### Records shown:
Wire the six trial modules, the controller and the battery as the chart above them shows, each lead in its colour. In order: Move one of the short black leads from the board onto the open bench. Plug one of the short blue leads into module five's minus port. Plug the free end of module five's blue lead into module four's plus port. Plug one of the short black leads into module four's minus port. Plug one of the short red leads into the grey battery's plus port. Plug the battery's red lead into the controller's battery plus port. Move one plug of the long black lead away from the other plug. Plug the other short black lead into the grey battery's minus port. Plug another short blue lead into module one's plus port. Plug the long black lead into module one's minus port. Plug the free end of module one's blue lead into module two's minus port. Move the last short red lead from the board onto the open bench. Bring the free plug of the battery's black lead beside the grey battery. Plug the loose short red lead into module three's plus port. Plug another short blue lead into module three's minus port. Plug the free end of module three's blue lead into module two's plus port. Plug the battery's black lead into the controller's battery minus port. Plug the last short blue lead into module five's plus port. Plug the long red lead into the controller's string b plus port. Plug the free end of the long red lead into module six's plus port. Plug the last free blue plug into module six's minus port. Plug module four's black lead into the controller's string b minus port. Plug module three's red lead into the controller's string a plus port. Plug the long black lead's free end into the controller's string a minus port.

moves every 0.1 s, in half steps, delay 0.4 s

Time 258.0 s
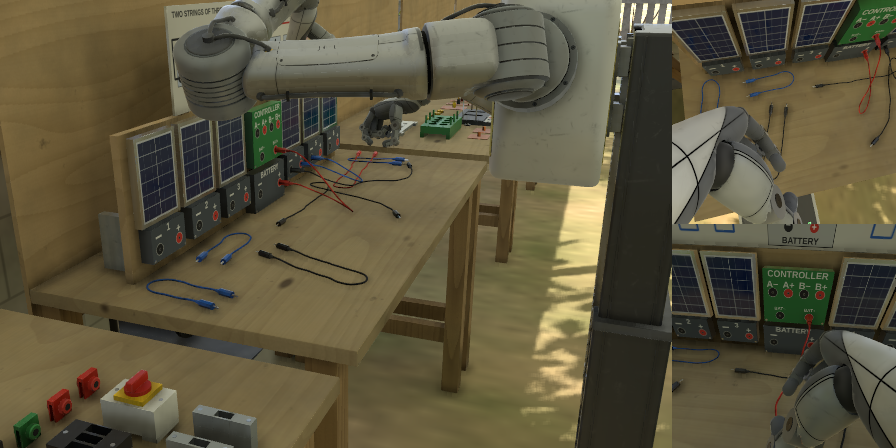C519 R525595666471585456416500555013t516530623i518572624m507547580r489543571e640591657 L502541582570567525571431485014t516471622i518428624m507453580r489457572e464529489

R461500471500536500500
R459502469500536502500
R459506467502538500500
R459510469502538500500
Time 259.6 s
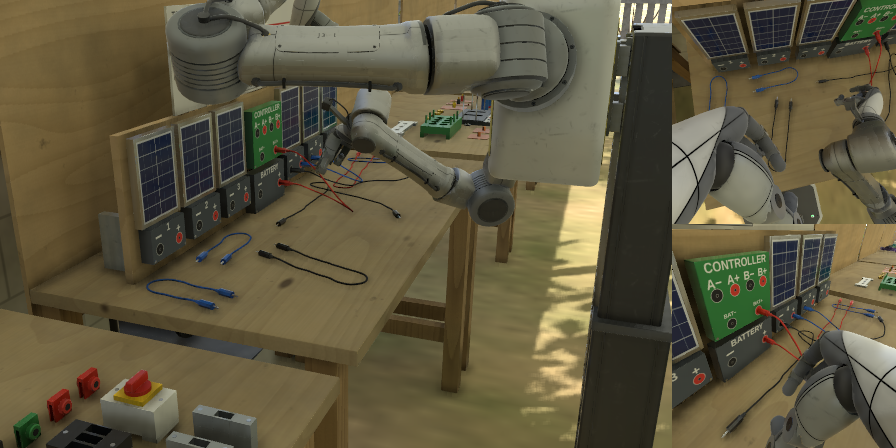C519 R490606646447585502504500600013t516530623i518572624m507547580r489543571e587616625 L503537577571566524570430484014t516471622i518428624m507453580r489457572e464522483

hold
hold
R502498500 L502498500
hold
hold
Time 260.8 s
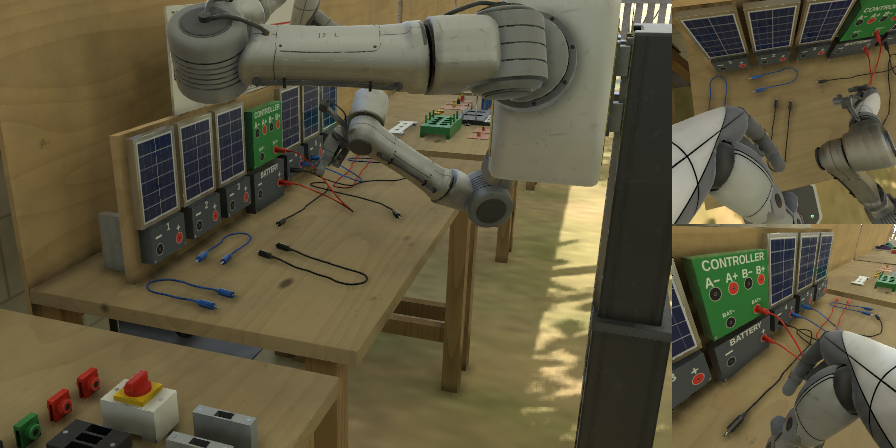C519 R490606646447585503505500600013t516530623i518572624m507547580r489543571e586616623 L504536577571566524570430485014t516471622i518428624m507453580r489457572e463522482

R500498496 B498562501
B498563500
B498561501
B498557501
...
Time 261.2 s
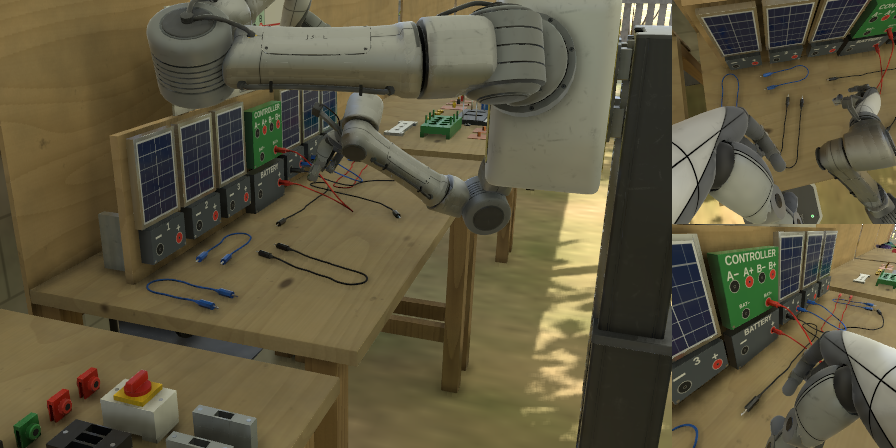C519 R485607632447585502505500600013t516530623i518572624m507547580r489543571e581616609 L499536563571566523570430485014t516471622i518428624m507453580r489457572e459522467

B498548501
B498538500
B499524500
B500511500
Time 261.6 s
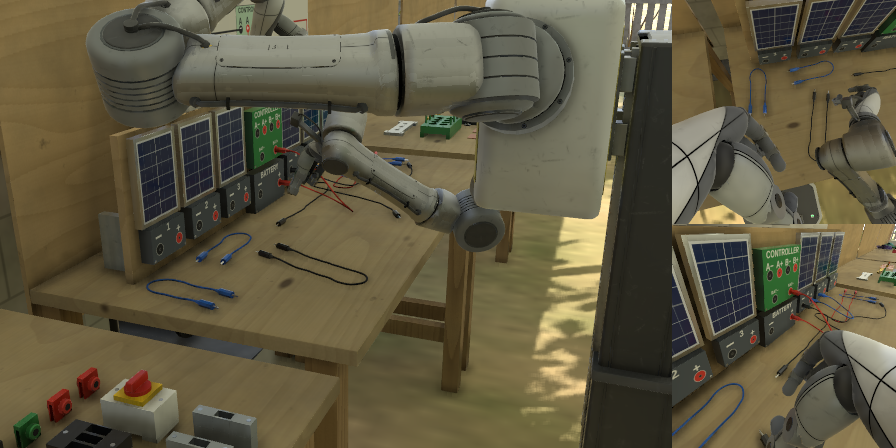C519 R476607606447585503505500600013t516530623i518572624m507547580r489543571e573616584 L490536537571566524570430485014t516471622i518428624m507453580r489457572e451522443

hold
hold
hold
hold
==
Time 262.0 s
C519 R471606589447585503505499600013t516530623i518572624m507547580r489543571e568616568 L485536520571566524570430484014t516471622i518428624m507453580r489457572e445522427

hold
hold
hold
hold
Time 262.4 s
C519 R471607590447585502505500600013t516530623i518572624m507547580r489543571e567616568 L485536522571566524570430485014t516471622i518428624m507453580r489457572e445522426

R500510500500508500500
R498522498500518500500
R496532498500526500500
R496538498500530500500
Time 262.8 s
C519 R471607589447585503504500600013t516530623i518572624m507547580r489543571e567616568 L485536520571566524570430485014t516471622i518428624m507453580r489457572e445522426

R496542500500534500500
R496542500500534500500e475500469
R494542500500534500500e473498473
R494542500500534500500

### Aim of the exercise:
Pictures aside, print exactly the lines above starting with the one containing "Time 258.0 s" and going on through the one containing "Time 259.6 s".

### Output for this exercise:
Time 258.0 s
C519 R525595666471585456416500555013t516530623i518572624m507547580r489543571e640591657 L502541582570567525571431485014t516471622i518428624m507453580r489457572e464529489

R461500471500536500500
R459502469500536502500
R459506467502538500500
R459510469502538500500
Time 259.6 s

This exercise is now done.